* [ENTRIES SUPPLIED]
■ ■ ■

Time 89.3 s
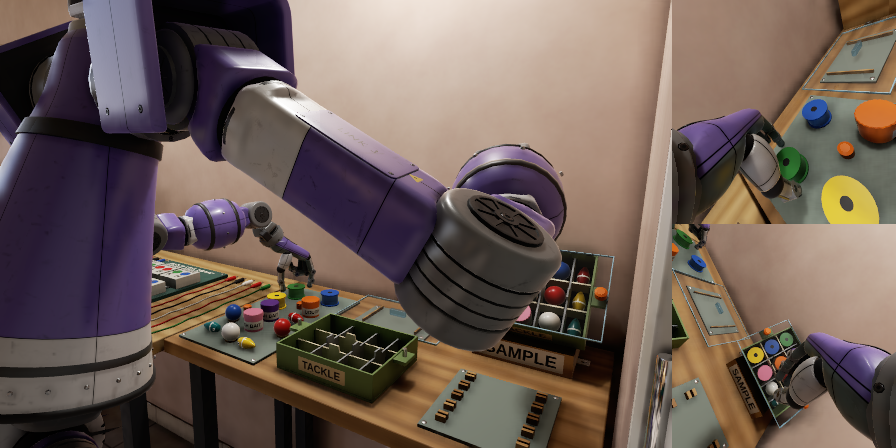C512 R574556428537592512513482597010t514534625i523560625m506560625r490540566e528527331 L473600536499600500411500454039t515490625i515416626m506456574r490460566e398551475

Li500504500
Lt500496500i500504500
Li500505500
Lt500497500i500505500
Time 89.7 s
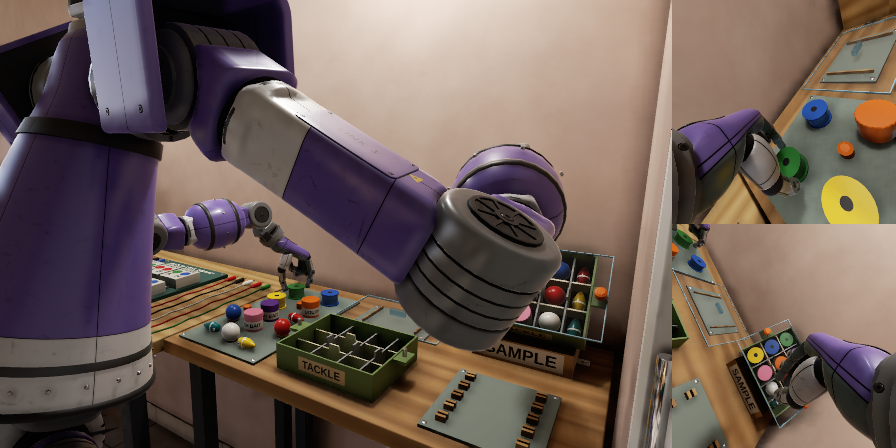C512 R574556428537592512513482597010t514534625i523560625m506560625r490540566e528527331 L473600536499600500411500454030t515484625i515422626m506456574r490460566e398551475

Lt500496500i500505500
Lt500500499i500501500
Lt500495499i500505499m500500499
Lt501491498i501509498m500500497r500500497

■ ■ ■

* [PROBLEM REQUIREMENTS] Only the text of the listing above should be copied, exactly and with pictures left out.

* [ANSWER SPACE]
Time 89.3 s
C512 R574556428537592512513482597010t514534625i523560625m506560625r490540566e528527331 L473600536499600500411500454039t515490625i515416626m506456574r490460566e398551475

Li500504500
Lt500496500i500504500
Li500505500
Lt500497500i500505500
Time 89.7 s
C512 R574556428537592512513482597010t514534625i523560625m506560625r490540566e528527331 L473600536499600500411500454030t515484625i515422626m506456574r490460566e398551475

Lt500496500i500505500
Lt500500499i500501500
Lt500495499i500505499m500500499
Lt501491498i501509498m500500497r500500497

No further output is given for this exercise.